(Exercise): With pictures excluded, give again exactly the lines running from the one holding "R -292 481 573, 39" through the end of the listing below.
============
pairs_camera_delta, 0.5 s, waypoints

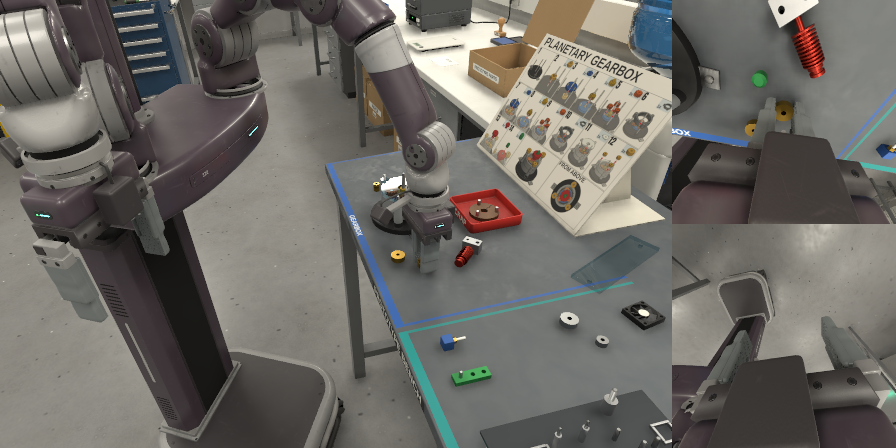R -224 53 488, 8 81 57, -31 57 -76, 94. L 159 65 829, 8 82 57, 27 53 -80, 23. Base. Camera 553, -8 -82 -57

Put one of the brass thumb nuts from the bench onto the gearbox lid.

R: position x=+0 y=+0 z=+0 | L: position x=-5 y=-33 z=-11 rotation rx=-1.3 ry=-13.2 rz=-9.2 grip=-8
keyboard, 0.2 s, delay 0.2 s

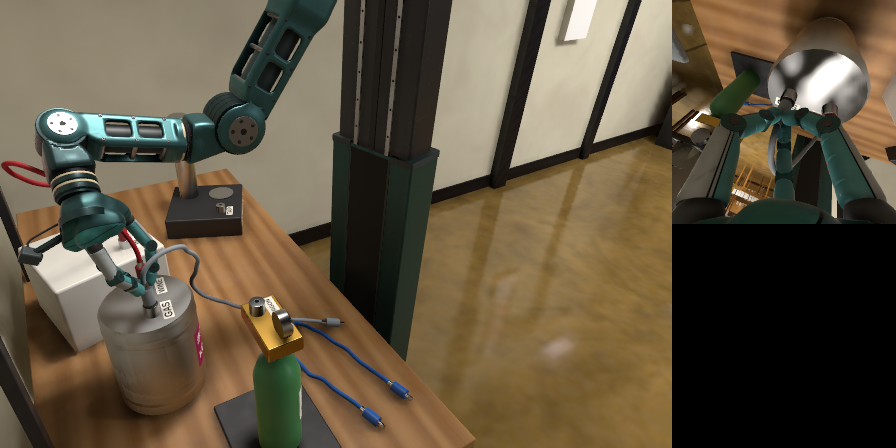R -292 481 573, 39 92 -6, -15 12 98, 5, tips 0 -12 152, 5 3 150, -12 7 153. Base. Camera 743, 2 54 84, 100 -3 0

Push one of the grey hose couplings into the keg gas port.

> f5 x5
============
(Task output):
R -292 481 573, 39 92 -6, -15 12 98, 5, tips 0 -12 152, 5 3 150, -12 7 153. Base. Camera 743, 2 54 84, 100 -3 0

Push one of the grey hose couplings into the keg gas port.

> f5 x5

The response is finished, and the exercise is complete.